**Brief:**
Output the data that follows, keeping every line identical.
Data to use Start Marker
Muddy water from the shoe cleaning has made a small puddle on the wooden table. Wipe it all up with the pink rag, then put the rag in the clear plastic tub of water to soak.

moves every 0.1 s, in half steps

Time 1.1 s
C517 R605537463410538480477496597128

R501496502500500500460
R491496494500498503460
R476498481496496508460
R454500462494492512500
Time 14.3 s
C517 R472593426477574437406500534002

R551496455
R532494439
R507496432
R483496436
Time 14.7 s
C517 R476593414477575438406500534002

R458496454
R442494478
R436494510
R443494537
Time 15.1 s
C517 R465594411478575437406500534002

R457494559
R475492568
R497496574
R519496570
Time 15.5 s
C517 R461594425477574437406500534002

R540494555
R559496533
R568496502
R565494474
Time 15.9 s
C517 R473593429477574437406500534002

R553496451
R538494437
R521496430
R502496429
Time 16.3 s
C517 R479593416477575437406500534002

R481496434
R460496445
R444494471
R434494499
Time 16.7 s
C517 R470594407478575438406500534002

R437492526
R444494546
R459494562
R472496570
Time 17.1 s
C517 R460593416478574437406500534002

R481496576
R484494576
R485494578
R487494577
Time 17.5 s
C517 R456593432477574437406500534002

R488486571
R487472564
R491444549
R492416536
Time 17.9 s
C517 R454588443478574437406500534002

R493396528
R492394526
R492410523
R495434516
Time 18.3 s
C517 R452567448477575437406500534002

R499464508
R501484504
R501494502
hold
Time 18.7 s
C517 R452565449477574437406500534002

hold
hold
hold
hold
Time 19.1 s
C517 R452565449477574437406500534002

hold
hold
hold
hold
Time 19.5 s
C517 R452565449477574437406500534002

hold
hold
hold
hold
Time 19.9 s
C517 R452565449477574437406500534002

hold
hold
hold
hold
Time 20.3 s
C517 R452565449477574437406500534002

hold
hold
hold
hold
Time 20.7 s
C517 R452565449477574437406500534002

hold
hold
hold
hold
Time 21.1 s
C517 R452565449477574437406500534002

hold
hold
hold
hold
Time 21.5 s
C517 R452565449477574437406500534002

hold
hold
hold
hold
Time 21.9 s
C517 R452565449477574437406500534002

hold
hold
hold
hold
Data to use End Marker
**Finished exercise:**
Muddy water from the shoe cleaning has made a small puddle on the wooden table. Wipe it all up with the pink rag, then put the rag in the clear plastic tub of water to soak.

moves every 0.1 s, in half steps

Time 1.1 s
C517 R605537463410538480477496597128

R501496502500500500460
R491496494500498503460
R476498481496496508460
R454500462494492512500
Time 14.3 s
C517 R472593426477574437406500534002

R551496455
R532494439
R507496432
R483496436
Time 14.7 s
C517 R476593414477575438406500534002

R458496454
R442494478
R436494510
R443494537
Time 15.1 s
C517 R465594411478575437406500534002

R457494559
R475492568
R497496574
R519496570
Time 15.5 s
C517 R461594425477574437406500534002

R540494555
R559496533
R568496502
R565494474
Time 15.9 s
C517 R473593429477574437406500534002

R553496451
R538494437
R521496430
R502496429
Time 16.3 s
C517 R479593416477575437406500534002

R481496434
R460496445
R444494471
R434494499
Time 16.7 s
C517 R470594407478575438406500534002

R437492526
R444494546
R459494562
R472496570
Time 17.1 s
C517 R460593416478574437406500534002

R481496576
R484494576
R485494578
R487494577
Time 17.5 s
C517 R456593432477574437406500534002

R488486571
R487472564
R491444549
R492416536
Time 17.9 s
C517 R454588443478574437406500534002

R493396528
R492394526
R492410523
R495434516
Time 18.3 s
C517 R452567448477575437406500534002

R499464508
R501484504
R501494502
hold
Time 18.7 s
C517 R452565449477574437406500534002

hold
hold
hold
hold
Time 19.1 s
C517 R452565449477574437406500534002

hold
hold
hold
hold
Time 19.5 s
C517 R452565449477574437406500534002

hold
hold
hold
hold
Time 19.9 s
C517 R452565449477574437406500534002

hold
hold
hold
hold
Time 20.3 s
C517 R452565449477574437406500534002

hold
hold
hold
hold
Time 20.7 s
C517 R452565449477574437406500534002

hold
hold
hold
hold
Time 21.1 s
C517 R452565449477574437406500534002

hold
hold
hold
hold
Time 21.5 s
C517 R452565449477574437406500534002

hold
hold
hold
hold
Time 21.9 s
C517 R452565449477574437406500534002

hold
hold
hold
hold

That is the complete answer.